The issue in this zoning case is whether a five-day-a-week school run by a fundamentalist church is a facility “usually connected with a church.” We hold that it is.
In June of 1971 the Reverend Roy Forrest founded the New Testament Baptist Church in Concord, eventually locating it at 4 Union Street. In 1976 a building at 8 Union Street, separated from the church by one nonowned property, was purchased. The members of the church consider themselves “born-again Christians” and constitute one of about 3,000 congregations of Independent Baptist churches across the nation. The tenets of faith and beliefs of the members of the New Testament Baptist Church require as a convictional matter that their children receive a Bible-oriented education every day of the week, not just on Sunday morning. Accordingly in 1976 the Heritage Christian School, as part of the ministry of the church, adopted the Accelerated Christian Education curriculum and provided education in lieu of public school for grades kindergarten through twelve.

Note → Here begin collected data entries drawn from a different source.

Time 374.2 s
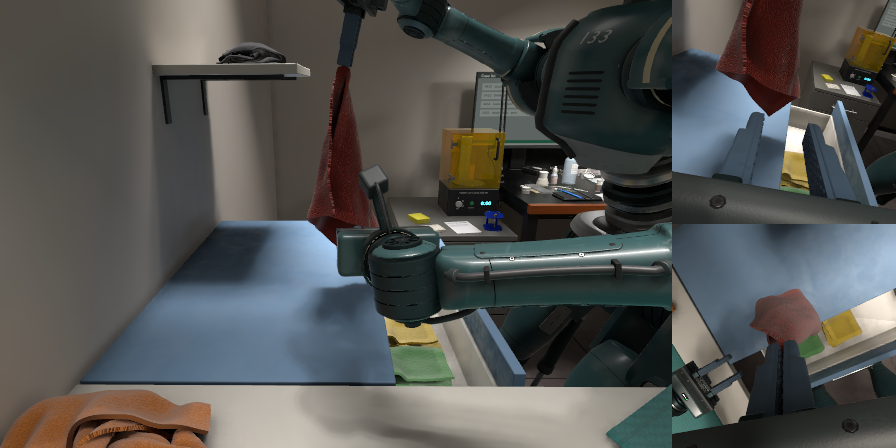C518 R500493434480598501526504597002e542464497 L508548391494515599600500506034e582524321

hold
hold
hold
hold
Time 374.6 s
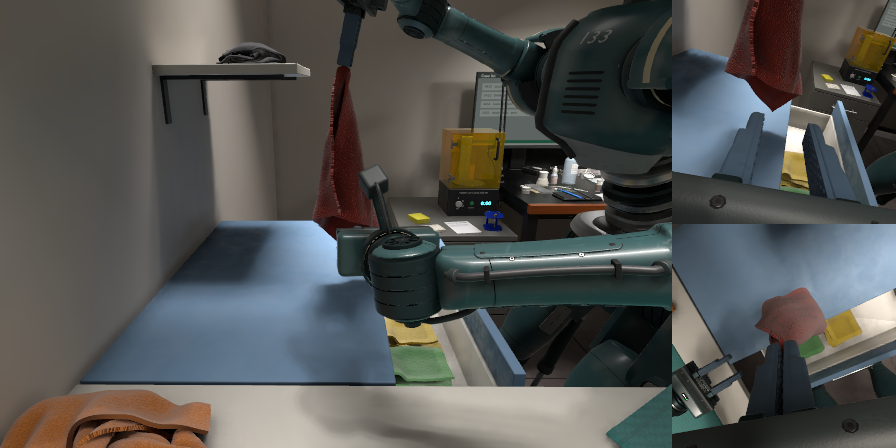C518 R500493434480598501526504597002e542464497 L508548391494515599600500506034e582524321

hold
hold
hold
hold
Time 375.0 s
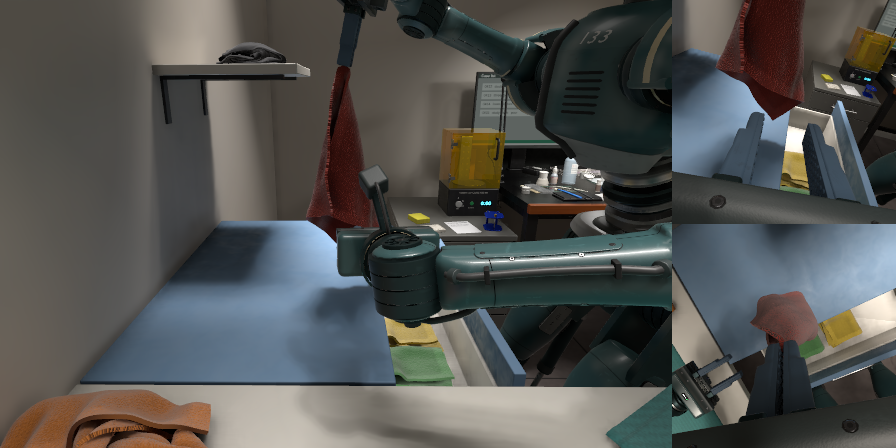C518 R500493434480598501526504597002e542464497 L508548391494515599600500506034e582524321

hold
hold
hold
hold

Upon the suggestion of city officials, Reverend Forrest on August 3, 1976, filed an application for a special exception with the Zoning Board of Adjustment for the city of Concord, to operate a “private school.” The application indicated that the purpose of the request was that “the church is extending its teaching ministry ... from only on Sunday to . . . during the entire week.” The board heard and denied the application on August 11. A rehearing was denied, but the school opened on September 5 without city approval. State authorization as a private school had been obtained, *58 and State agencies had certified compliance with fire and health laws.

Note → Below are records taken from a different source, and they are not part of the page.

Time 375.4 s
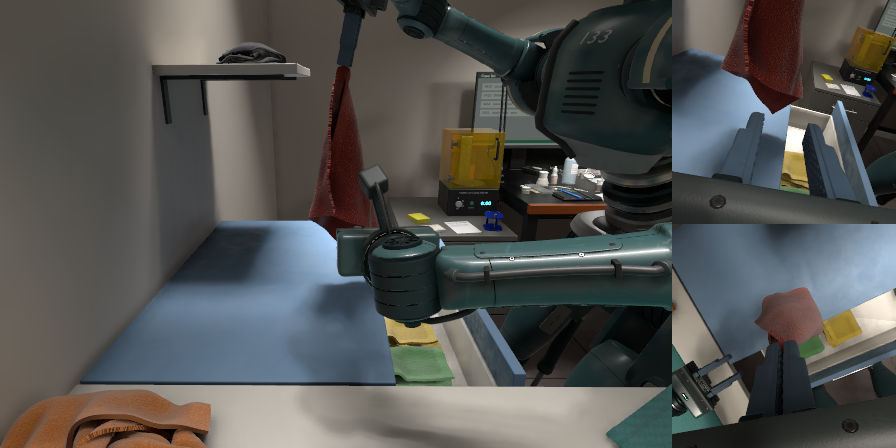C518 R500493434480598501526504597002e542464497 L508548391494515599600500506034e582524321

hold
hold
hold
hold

The congregation believed that as a matter of conviction, not just convenience, the school must open despite lack of approval from all civil authorities.
See Wisconsin v. Yoder,
Prior to the hearing before the master, the church amended its pleadings to allege that no special exception under the Concord zoning ordinance for a private school was in fact needed because the school was a permitted use under the ordinance allowing “facilities usually connected with a church.” Despite numerous other arguments by the parties, if the ordinance allows such a facility, then the school may operate without city approval. Whether the school thus qualifies is a question of law upon which this court is “not bound by the conclusions of the zoning board” or master. ESA 31:78.
See Becker v. Town of Hampton Falls,
The term “connected” in the Concord ordinance should not be read to require physical propinquity but rather to prescribe close association with the primary permitted use. Webster’s New International Dictionary (3d ed. 1961). That is the test in the analogous area of accessory uses.

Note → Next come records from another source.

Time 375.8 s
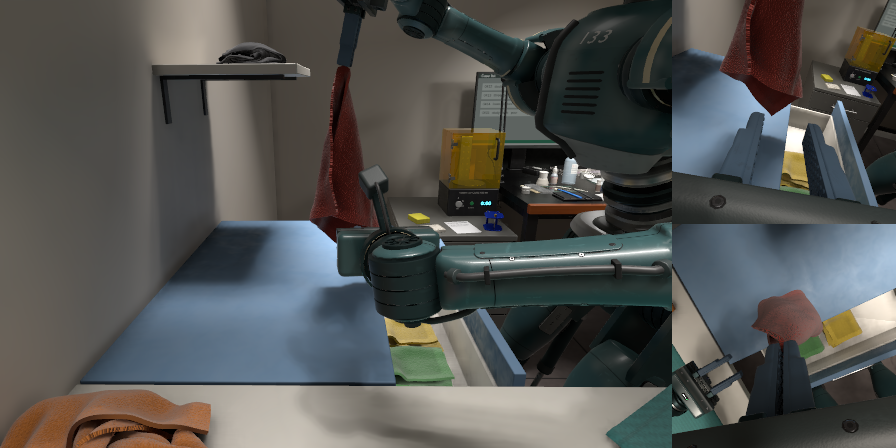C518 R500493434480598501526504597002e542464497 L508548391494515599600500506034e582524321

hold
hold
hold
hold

Becker v. Town of Hampton Falls,
A test for balancing the respective interests of the parties in determining a reasonable construction of the phrase at issue was developed in the area of tax exemptions for various structures of educational or religious entities. This court has said that “there is a strong presumption in favor of the judgment of an educational institution’s officers as to what uses of land or buildings are necessary to promote the institution’s purposes.”
St. Paul’s School v. Concord,
Applying this analysis to the case at hand, we first note that the parents and members of the congregation believe as a matter of religious conviction that their children should not be taught secular humanism in the public schools but receive a Christian education. As in
Yoder,
“they object to [public] education generally, because the values [it] teaches are in marked variance with [their] values and . . . way of life.”
Wisconsin v. Yoder,
Historically, “[i]n New England some of the schools were private, some public, and some partly public and partly private.” O. Chitwood, A History of Colonial America 457 (3d ed. 1961). The school house was “generally near the church and was regarded as a sort of annex to it. Religion had a large place in the Puritan school.” Id. Even public schools in the colonies were “closely associated with the established church.” Id. at 458. Public compulsory educa *60 tion as it is known today was a rarity in the early years of this republic. Rothbard, Historical Origins, in W. Rickenbacker, The Twelve-Year Sentence, Radical Views of Compulsory Schooling 12-16 (1974). For instance, the Quakers in Pennsylvania believed the schools to be an important extension of the church, and by the end of the eighteenth century sixty or seventy schools had been so established. O. Chitwood, supra at 460. Probably the oldest corporation in Pennsylvania is the present private William Penn Charter School, chartered by Penn as a Quaker school in 1689. J. Gummere, Old Penn Charter 1 (1973).
Thus a school may be considered as an integral and inseparable part of a church. 2 R. Anderson, American Law of Zoning 2d § 12.25, at 459-60 (1976);
see Westbury Hebrew Congregation, Inc. v. Downer,
Exception sustained; injunction dissolved.